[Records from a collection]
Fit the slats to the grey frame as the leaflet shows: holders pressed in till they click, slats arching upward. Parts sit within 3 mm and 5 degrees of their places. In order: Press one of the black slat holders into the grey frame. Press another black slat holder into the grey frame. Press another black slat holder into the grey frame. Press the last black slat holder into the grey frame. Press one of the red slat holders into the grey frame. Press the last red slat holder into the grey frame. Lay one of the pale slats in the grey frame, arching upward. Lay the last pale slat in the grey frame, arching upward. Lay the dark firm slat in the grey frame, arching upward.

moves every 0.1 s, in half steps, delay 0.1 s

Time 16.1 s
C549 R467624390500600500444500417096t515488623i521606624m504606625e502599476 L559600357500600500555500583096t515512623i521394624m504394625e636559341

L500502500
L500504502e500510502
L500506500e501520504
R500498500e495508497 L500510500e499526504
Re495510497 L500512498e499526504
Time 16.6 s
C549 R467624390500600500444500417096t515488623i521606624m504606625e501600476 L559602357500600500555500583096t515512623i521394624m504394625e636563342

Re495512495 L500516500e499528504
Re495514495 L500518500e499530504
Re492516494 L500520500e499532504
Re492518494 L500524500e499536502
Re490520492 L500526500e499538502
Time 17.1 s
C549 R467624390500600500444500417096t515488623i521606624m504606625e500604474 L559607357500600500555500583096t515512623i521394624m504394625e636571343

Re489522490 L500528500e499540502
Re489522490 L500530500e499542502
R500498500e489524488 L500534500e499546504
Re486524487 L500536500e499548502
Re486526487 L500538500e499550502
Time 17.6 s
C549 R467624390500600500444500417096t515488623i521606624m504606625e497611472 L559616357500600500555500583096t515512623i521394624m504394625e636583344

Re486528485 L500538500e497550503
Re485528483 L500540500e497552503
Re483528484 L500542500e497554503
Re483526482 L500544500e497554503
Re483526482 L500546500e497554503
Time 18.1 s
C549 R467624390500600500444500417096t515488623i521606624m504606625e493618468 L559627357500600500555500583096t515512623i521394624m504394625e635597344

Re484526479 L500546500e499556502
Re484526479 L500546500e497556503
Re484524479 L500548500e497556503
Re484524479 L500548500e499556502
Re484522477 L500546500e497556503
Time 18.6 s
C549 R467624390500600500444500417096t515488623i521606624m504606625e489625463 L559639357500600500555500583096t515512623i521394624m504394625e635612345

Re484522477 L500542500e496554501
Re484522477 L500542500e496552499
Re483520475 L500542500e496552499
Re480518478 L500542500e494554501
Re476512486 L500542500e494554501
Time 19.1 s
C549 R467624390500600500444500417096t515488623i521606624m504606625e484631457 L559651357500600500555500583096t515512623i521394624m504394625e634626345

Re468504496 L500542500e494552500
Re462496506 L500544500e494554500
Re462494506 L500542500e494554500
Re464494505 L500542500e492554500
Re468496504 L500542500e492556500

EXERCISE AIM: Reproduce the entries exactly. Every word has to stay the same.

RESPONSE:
Fit the slats to the grey frame as the leaflet shows: holders pressed in till they click, slats arching upward. Parts sit within 3 mm and 5 degrees of their places. In order: Press one of the black slat holders into the grey frame. Press another black slat holder into the grey frame. Press another black slat holder into the grey frame. Press the last black slat holder into the grey frame. Press one of the red slat holders into the grey frame. Press the last red slat holder into the grey frame. Lay one of the pale slats in the grey frame, arching upward. Lay the last pale slat in the grey frame, arching upward. Lay the dark firm slat in the grey frame, arching upward.

moves every 0.1 s, in half steps, delay 0.1 s

Time 16.1 s
C549 R467624390500600500444500417096t515488623i521606624m504606625e502599476 L559600357500600500555500583096t515512623i521394624m504394625e636559341

L500502500
L500504502e500510502
L500506500e501520504
R500498500e495508497 L500510500e499526504
Re495510497 L500512498e499526504
Time 16.6 s
C549 R467624390500600500444500417096t515488623i521606624m504606625e501600476 L559602357500600500555500583096t515512623i521394624m504394625e636563342

Re495512495 L500516500e499528504
Re495514495 L500518500e499530504
Re492516494 L500520500e499532504
Re492518494 L500524500e499536502
Re490520492 L500526500e499538502
Time 17.1 s
C549 R467624390500600500444500417096t515488623i521606624m504606625e500604474 L559607357500600500555500583096t515512623i521394624m504394625e636571343

Re489522490 L500528500e499540502
Re489522490 L500530500e499542502
R500498500e489524488 L500534500e499546504
Re486524487 L500536500e499548502
Re486526487 L500538500e499550502
Time 17.6 s
C549 R467624390500600500444500417096t515488623i521606624m504606625e497611472 L559616357500600500555500583096t515512623i521394624m504394625e636583344

Re486528485 L500538500e497550503
Re485528483 L500540500e497552503
Re483528484 L500542500e497554503
Re483526482 L500544500e497554503
Re483526482 L500546500e497554503
Time 18.1 s
C549 R467624390500600500444500417096t515488623i521606624m504606625e493618468 L559627357500600500555500583096t515512623i521394624m504394625e635597344

Re484526479 L500546500e499556502
Re484526479 L500546500e497556503
Re484524479 L500548500e497556503
Re484524479 L500548500e499556502
Re484522477 L500546500e497556503
Time 18.6 s
C549 R467624390500600500444500417096t515488623i521606624m504606625e489625463 L559639357500600500555500583096t515512623i521394624m504394625e635612345

Re484522477 L500542500e496554501
Re484522477 L500542500e496552499
Re483520475 L500542500e496552499
Re480518478 L500542500e494554501
Re476512486 L500542500e494554501
Time 19.1 s
C549 R467624390500600500444500417096t515488623i521606624m504606625e484631457 L559651357500600500555500583096t515512623i521394624m504394625e634626345

Re468504496 L500542500e494552500
Re462496506 L500544500e494554500
Re462494506 L500542500e494554500
Re464494505 L500542500e492554500
Re468496504 L500542500e492556500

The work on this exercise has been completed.